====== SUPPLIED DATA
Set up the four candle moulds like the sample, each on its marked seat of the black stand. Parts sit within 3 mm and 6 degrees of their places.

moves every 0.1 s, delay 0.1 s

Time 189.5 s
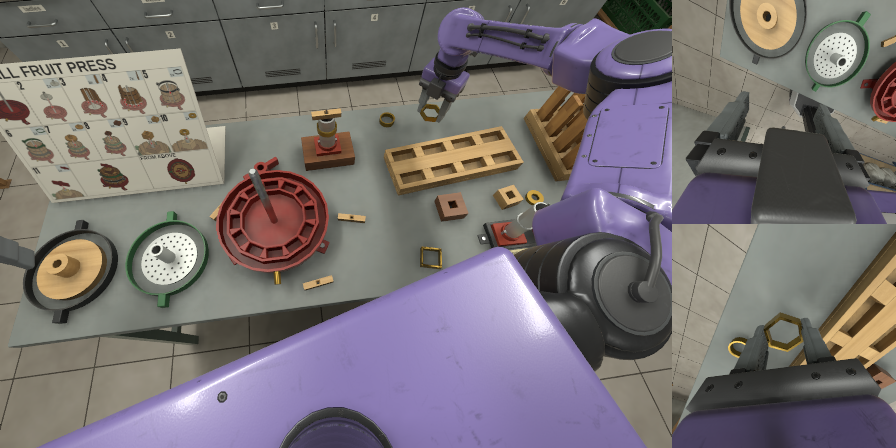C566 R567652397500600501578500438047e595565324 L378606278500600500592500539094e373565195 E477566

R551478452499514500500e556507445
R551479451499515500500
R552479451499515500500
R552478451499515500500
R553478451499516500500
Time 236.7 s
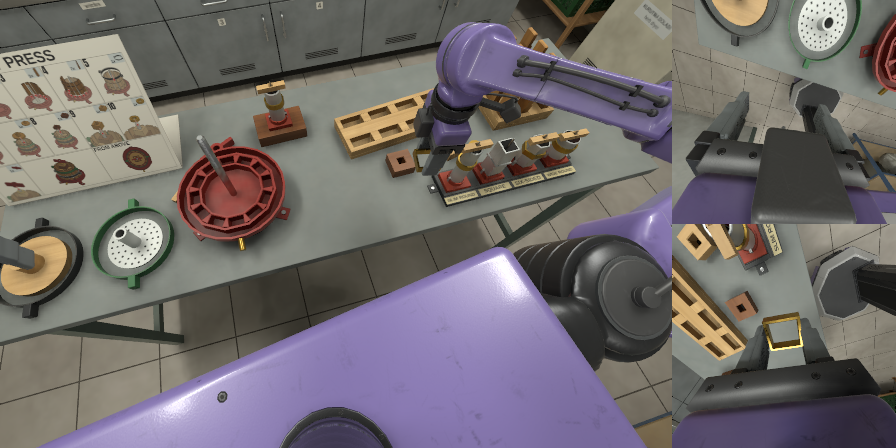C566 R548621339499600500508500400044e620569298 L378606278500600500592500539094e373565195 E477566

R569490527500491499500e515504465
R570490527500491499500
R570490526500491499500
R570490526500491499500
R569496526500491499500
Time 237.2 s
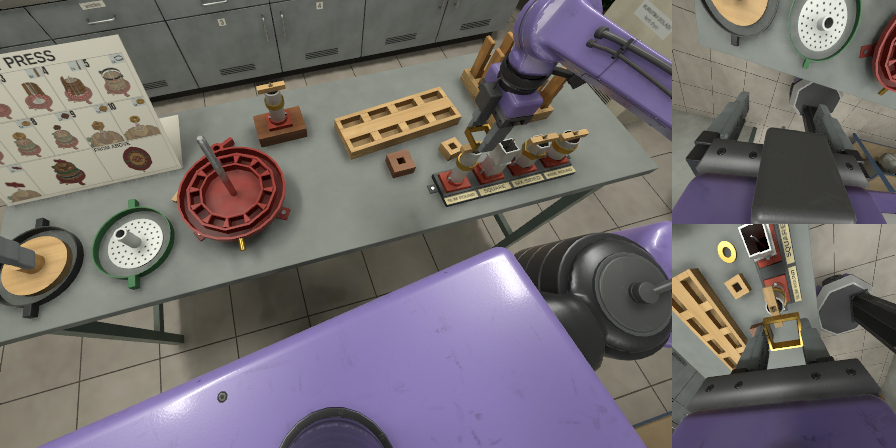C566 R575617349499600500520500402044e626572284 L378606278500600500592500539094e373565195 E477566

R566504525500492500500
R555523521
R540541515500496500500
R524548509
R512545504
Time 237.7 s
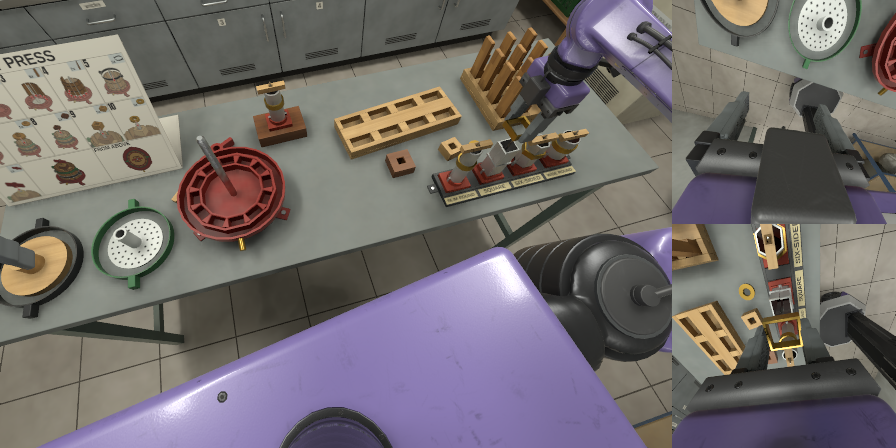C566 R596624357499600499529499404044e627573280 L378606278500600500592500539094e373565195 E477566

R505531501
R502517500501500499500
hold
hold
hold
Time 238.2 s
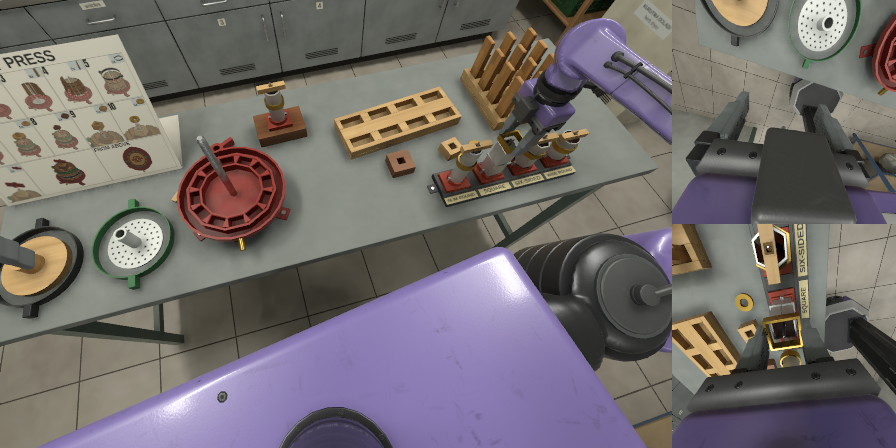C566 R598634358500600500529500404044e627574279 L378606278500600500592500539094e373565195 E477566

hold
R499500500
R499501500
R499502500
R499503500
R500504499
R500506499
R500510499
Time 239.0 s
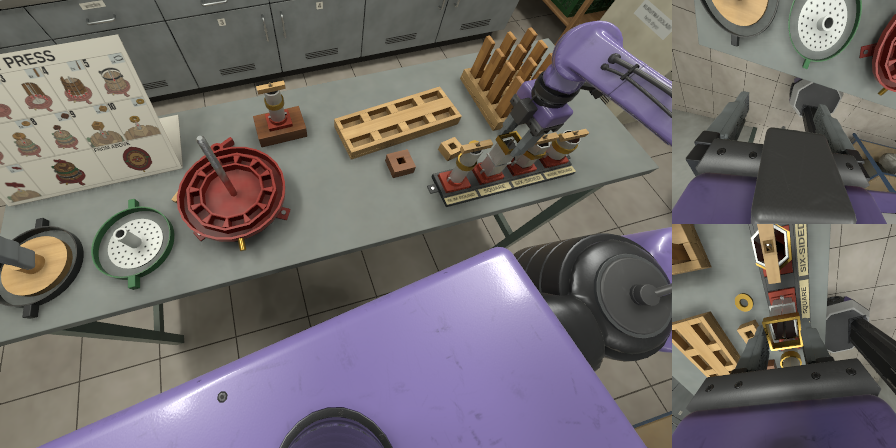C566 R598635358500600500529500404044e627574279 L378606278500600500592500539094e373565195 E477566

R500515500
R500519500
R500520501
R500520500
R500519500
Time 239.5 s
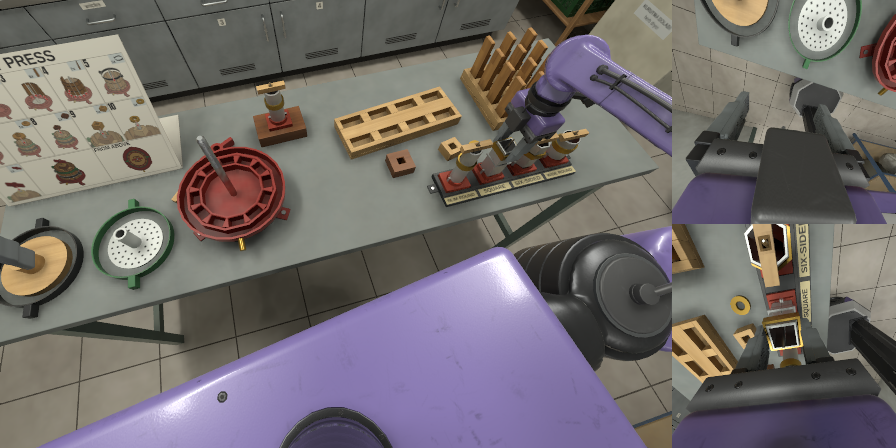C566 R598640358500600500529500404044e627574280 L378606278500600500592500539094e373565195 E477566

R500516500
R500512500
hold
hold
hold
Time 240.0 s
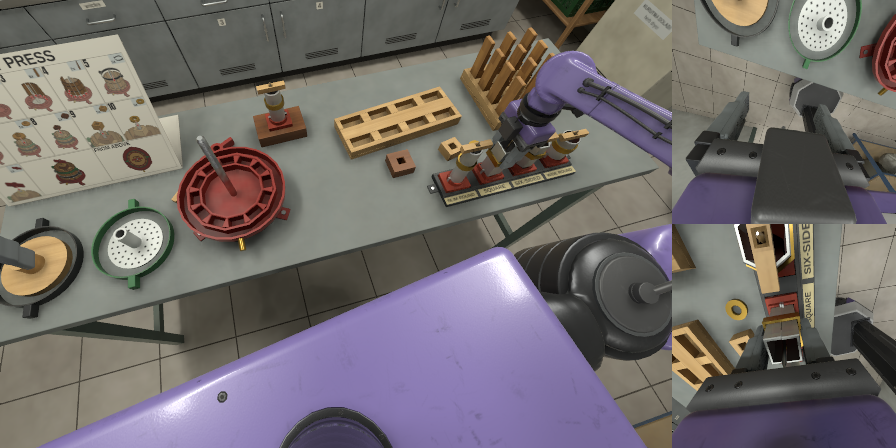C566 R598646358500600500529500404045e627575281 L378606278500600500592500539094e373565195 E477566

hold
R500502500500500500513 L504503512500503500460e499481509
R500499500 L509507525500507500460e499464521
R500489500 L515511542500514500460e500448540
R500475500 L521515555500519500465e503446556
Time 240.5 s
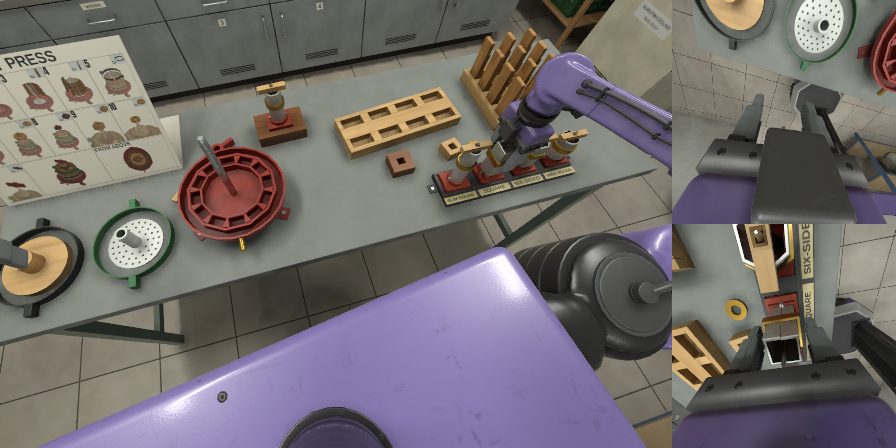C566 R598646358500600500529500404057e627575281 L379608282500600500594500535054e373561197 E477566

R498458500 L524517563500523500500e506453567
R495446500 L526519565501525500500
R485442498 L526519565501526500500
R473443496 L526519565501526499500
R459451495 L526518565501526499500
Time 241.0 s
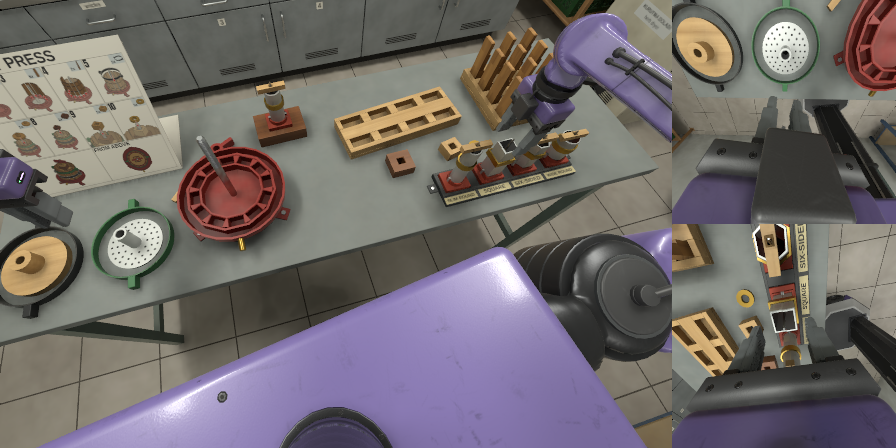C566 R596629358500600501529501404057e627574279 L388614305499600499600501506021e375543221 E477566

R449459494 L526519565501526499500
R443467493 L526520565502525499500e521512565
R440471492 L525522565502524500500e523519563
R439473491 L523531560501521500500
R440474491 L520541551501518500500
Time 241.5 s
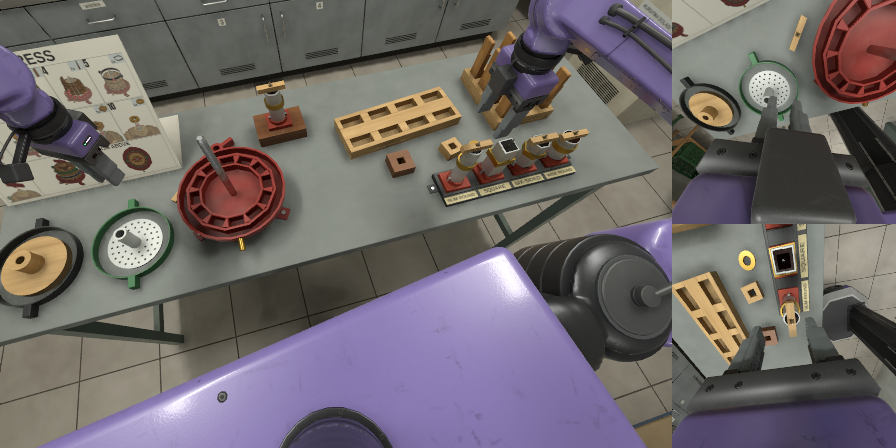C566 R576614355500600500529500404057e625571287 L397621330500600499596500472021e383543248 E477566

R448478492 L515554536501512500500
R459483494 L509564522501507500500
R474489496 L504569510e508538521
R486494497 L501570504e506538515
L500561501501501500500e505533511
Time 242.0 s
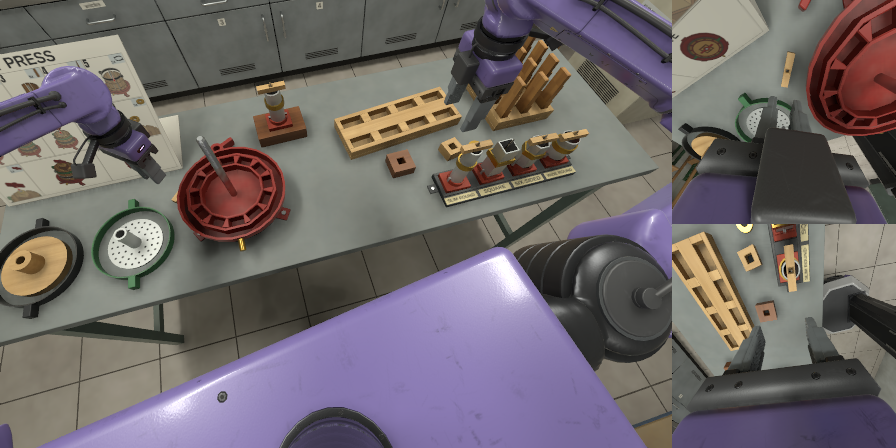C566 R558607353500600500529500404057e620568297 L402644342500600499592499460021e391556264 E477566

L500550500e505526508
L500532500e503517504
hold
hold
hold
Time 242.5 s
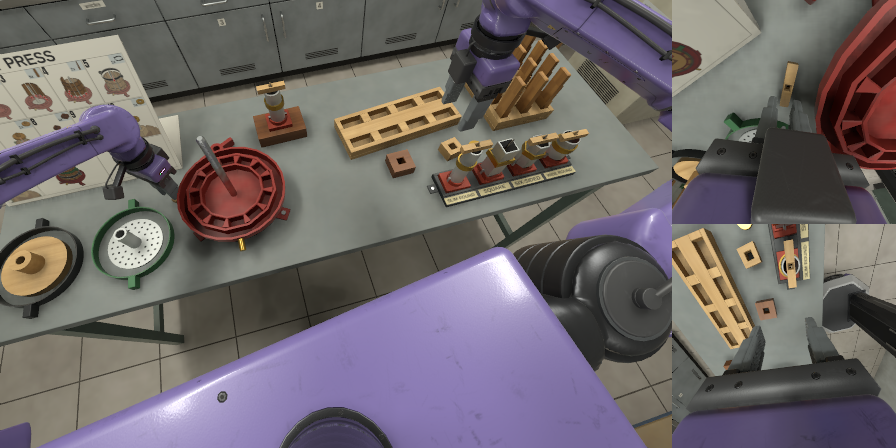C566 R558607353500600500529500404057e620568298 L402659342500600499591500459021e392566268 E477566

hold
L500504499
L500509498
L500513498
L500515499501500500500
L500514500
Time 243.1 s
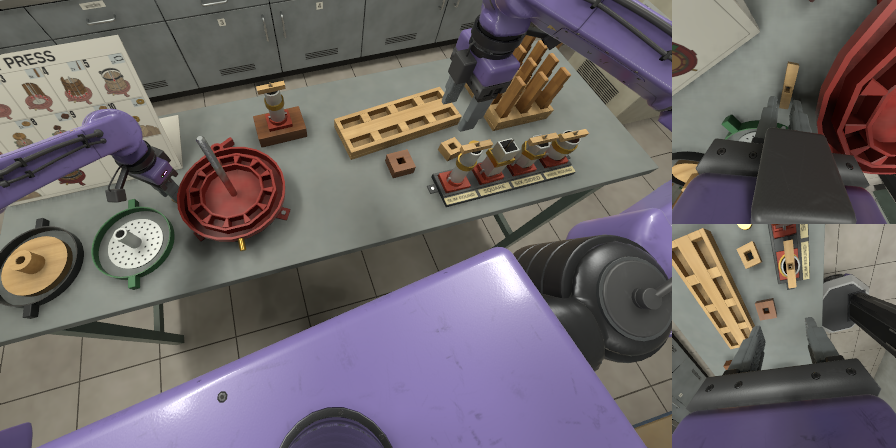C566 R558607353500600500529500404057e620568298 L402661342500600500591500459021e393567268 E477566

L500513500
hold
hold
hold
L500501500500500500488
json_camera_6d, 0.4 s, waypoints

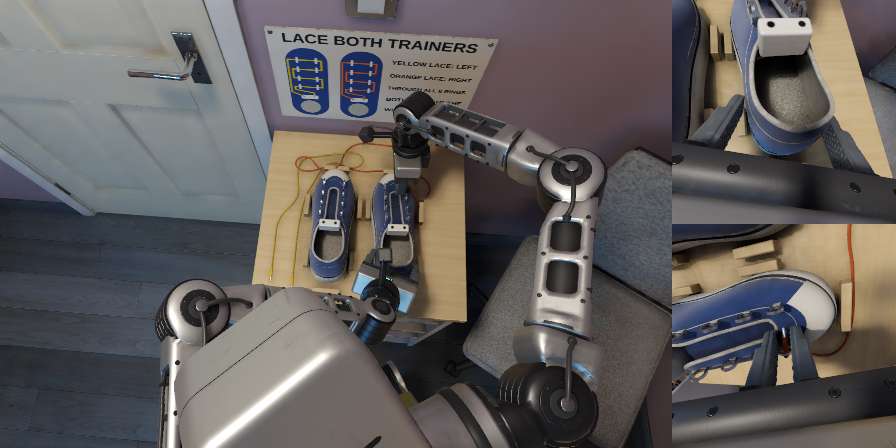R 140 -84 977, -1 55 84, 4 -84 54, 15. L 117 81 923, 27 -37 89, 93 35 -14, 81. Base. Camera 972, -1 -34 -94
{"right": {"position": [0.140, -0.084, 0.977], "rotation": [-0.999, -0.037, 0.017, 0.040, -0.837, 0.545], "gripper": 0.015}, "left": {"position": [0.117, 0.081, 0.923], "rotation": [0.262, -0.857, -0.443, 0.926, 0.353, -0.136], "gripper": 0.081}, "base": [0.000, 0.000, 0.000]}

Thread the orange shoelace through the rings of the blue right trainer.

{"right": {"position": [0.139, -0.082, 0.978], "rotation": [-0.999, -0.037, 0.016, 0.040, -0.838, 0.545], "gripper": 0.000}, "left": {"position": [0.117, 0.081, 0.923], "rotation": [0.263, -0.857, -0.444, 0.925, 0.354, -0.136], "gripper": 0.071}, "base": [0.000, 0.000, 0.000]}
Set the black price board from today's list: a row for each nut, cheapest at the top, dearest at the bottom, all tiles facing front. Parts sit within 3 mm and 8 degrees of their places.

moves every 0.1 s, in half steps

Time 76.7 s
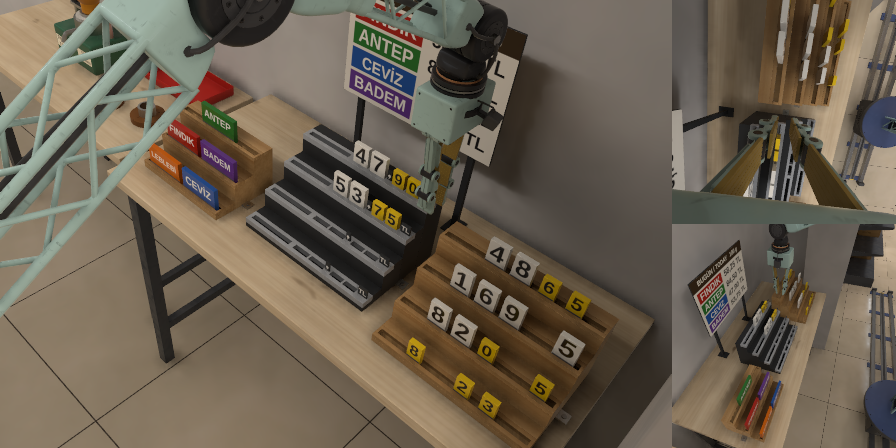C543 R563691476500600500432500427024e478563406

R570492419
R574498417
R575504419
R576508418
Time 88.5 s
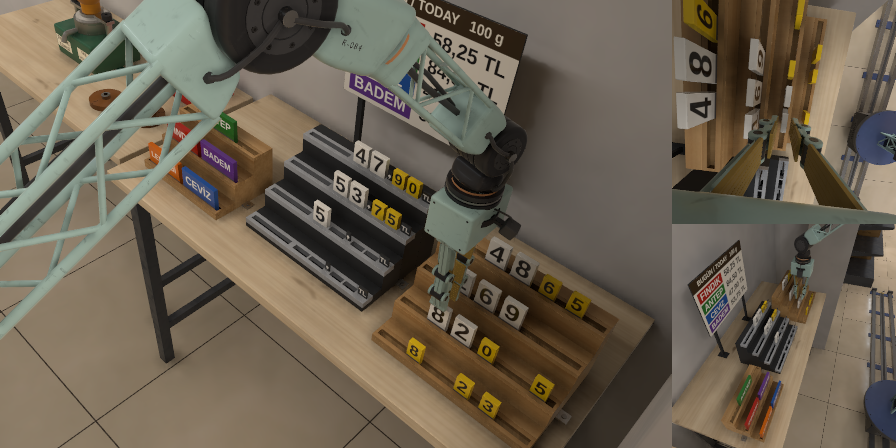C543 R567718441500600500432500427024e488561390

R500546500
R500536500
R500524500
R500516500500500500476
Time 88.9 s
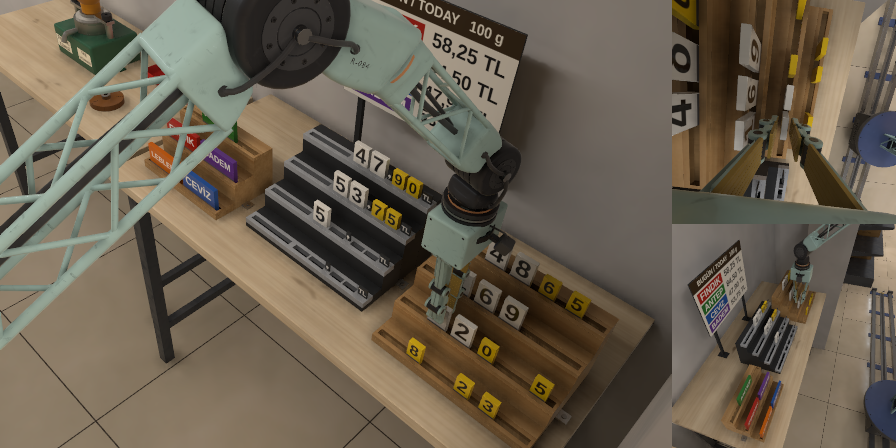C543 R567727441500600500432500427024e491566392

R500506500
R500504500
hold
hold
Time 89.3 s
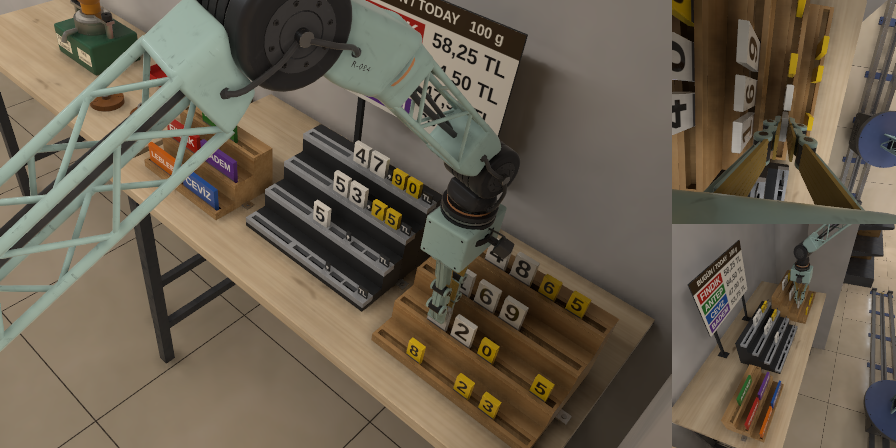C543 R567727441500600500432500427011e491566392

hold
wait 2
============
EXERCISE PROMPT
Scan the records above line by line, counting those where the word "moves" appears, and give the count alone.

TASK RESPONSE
2